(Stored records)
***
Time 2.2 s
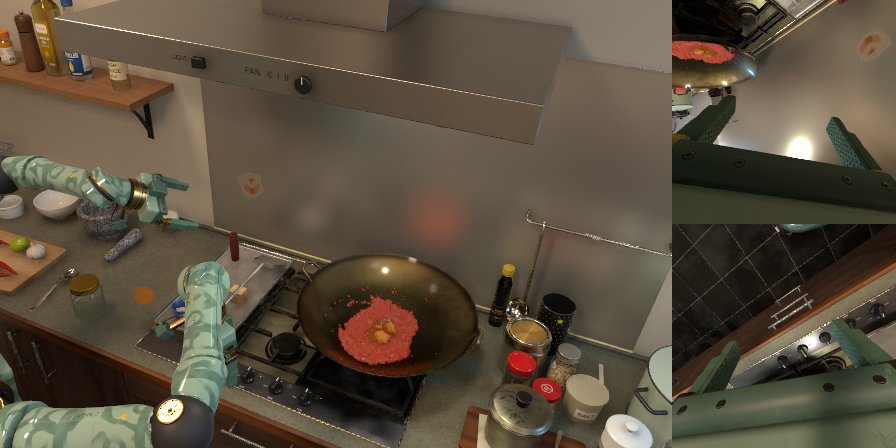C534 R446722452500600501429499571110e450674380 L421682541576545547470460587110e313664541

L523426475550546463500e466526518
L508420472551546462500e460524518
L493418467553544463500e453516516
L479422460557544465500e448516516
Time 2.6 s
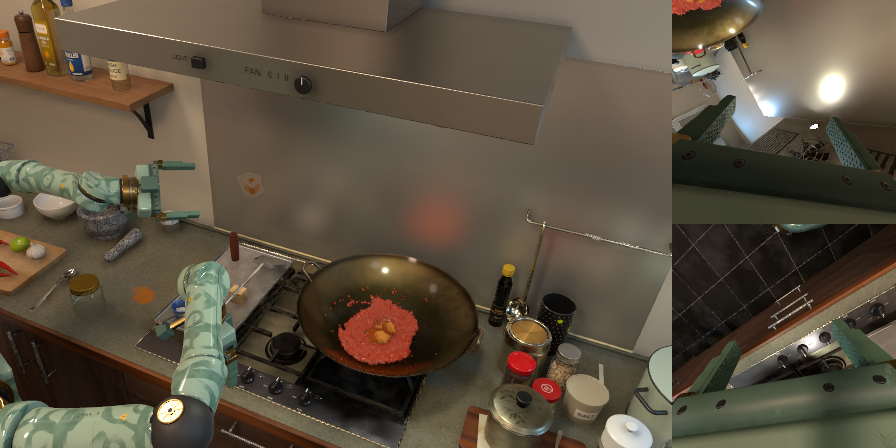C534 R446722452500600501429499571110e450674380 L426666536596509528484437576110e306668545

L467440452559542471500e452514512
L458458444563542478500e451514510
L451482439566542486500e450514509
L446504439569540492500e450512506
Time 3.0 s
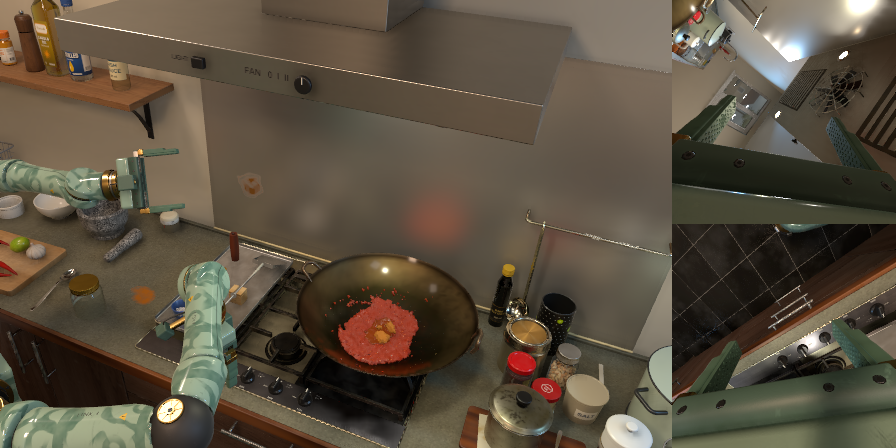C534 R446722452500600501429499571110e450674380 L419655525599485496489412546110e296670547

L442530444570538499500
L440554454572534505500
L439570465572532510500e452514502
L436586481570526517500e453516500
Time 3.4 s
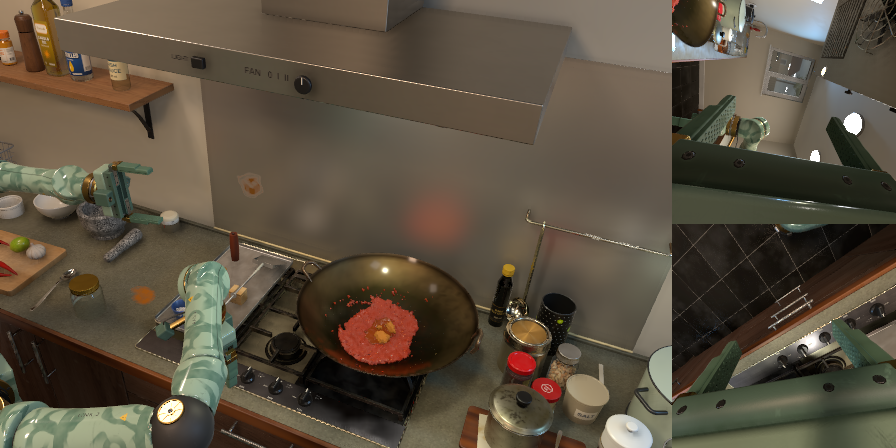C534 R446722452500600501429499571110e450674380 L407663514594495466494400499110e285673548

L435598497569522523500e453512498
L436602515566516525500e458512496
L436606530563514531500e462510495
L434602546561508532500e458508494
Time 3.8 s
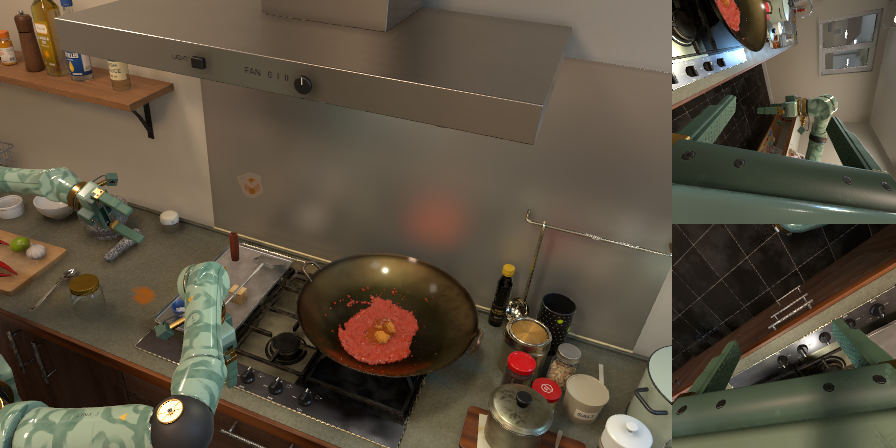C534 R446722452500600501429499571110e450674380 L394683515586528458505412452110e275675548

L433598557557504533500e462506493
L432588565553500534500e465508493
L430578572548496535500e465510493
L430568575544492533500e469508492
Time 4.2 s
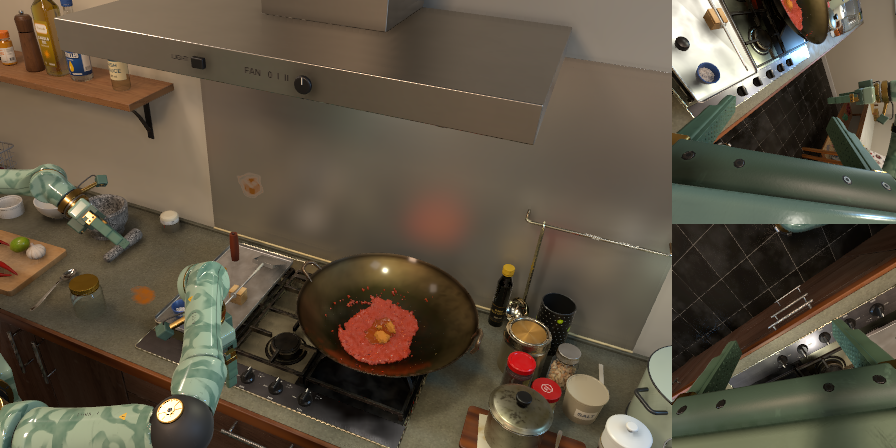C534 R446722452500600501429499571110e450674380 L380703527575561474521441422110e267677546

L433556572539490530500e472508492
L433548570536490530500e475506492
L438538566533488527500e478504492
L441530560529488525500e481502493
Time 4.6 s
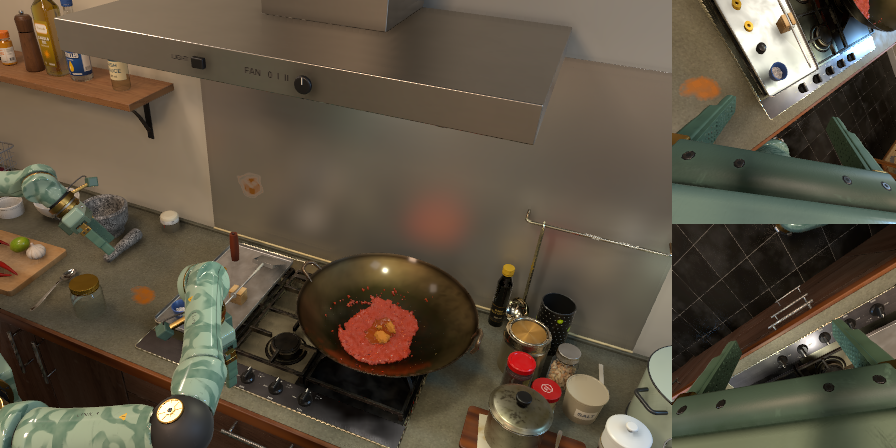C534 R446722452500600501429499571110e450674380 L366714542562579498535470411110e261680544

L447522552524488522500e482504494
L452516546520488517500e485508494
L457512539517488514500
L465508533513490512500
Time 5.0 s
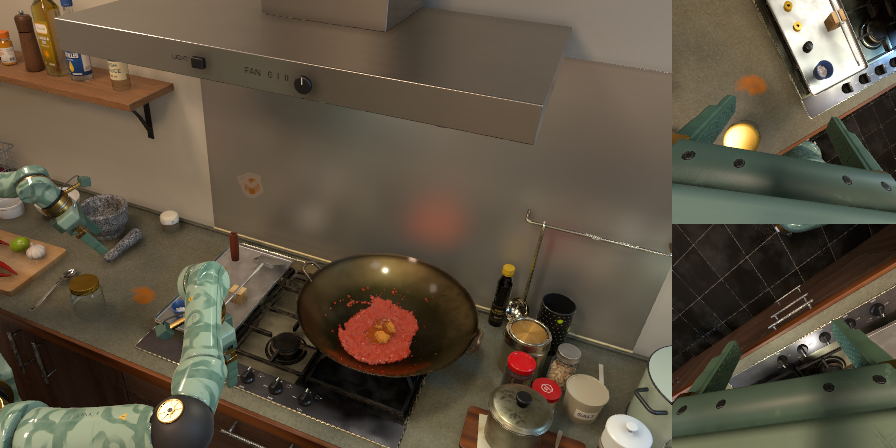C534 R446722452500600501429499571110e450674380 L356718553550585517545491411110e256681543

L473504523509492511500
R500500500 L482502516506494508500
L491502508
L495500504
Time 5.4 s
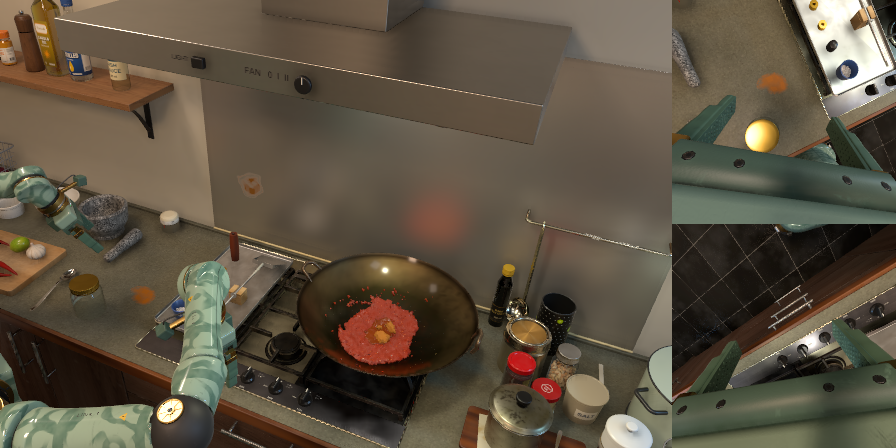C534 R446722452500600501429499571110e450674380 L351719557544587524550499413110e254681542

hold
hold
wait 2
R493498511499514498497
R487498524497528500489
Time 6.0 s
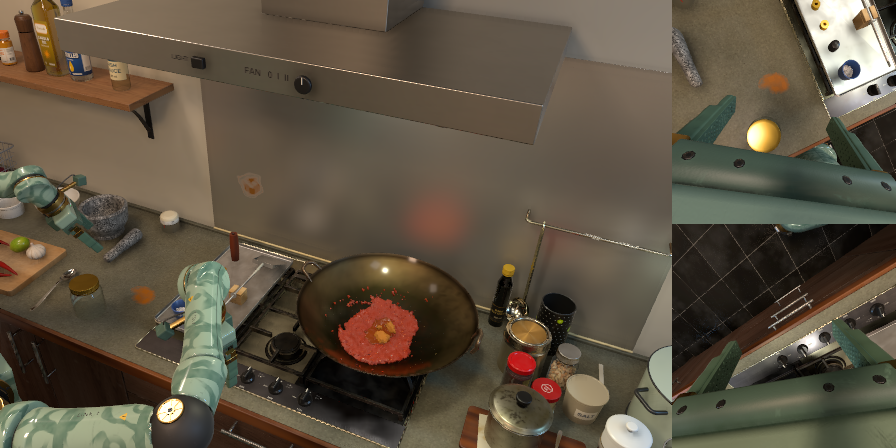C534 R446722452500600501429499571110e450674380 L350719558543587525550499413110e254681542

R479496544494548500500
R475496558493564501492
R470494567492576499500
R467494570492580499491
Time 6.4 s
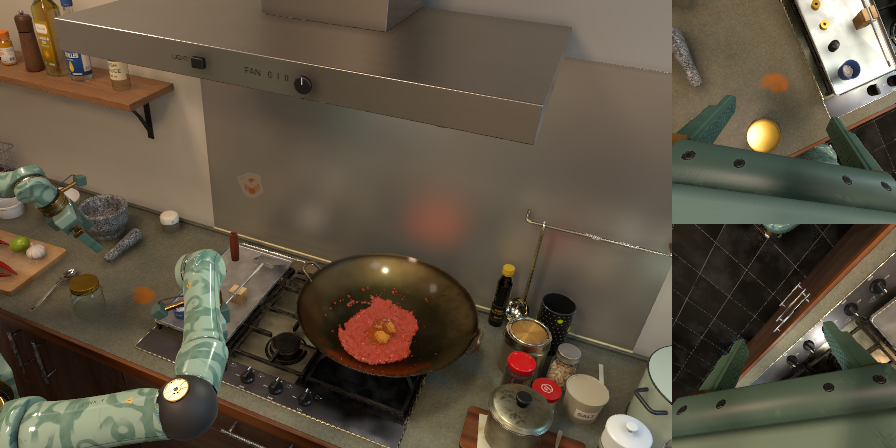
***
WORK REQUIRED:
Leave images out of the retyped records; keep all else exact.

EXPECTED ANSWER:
Time 2.2 s
C534 R446722452500600501429499571110e450674380 L421682541576545547470460587110e313664541

L523426475550546463500e466526518
L508420472551546462500e460524518
L493418467553544463500e453516516
L479422460557544465500e448516516
Time 2.6 s
C534 R446722452500600501429499571110e450674380 L426666536596509528484437576110e306668545

L467440452559542471500e452514512
L458458444563542478500e451514510
L451482439566542486500e450514509
L446504439569540492500e450512506
Time 3.0 s
C534 R446722452500600501429499571110e450674380 L419655525599485496489412546110e296670547

L442530444570538499500
L440554454572534505500
L439570465572532510500e452514502
L436586481570526517500e453516500
Time 3.4 s
C534 R446722452500600501429499571110e450674380 L407663514594495466494400499110e285673548

L435598497569522523500e453512498
L436602515566516525500e458512496
L436606530563514531500e462510495
L434602546561508532500e458508494
Time 3.8 s
C534 R446722452500600501429499571110e450674380 L394683515586528458505412452110e275675548

L433598557557504533500e462506493
L432588565553500534500e465508493
L430578572548496535500e465510493
L430568575544492533500e469508492
Time 4.2 s
C534 R446722452500600501429499571110e450674380 L380703527575561474521441422110e267677546

L433556572539490530500e472508492
L433548570536490530500e475506492
L438538566533488527500e478504492
L441530560529488525500e481502493
Time 4.6 s
C534 R446722452500600501429499571110e450674380 L366714542562579498535470411110e261680544

L447522552524488522500e482504494
L452516546520488517500e485508494
L457512539517488514500
L465508533513490512500
Time 5.0 s
C534 R446722452500600501429499571110e450674380 L356718553550585517545491411110e256681543

L473504523509492511500
R500500500 L482502516506494508500
L491502508
L495500504
Time 5.4 s
C534 R446722452500600501429499571110e450674380 L351719557544587524550499413110e254681542

hold
hold
wait 2
R493498511499514498497
R487498524497528500489
Time 6.0 s
C534 R446722452500600501429499571110e450674380 L350719558543587525550499413110e254681542

R479496544494548500500
R475496558493564501492
R470494567492576499500
R467494570492580499491
Time 6.4 s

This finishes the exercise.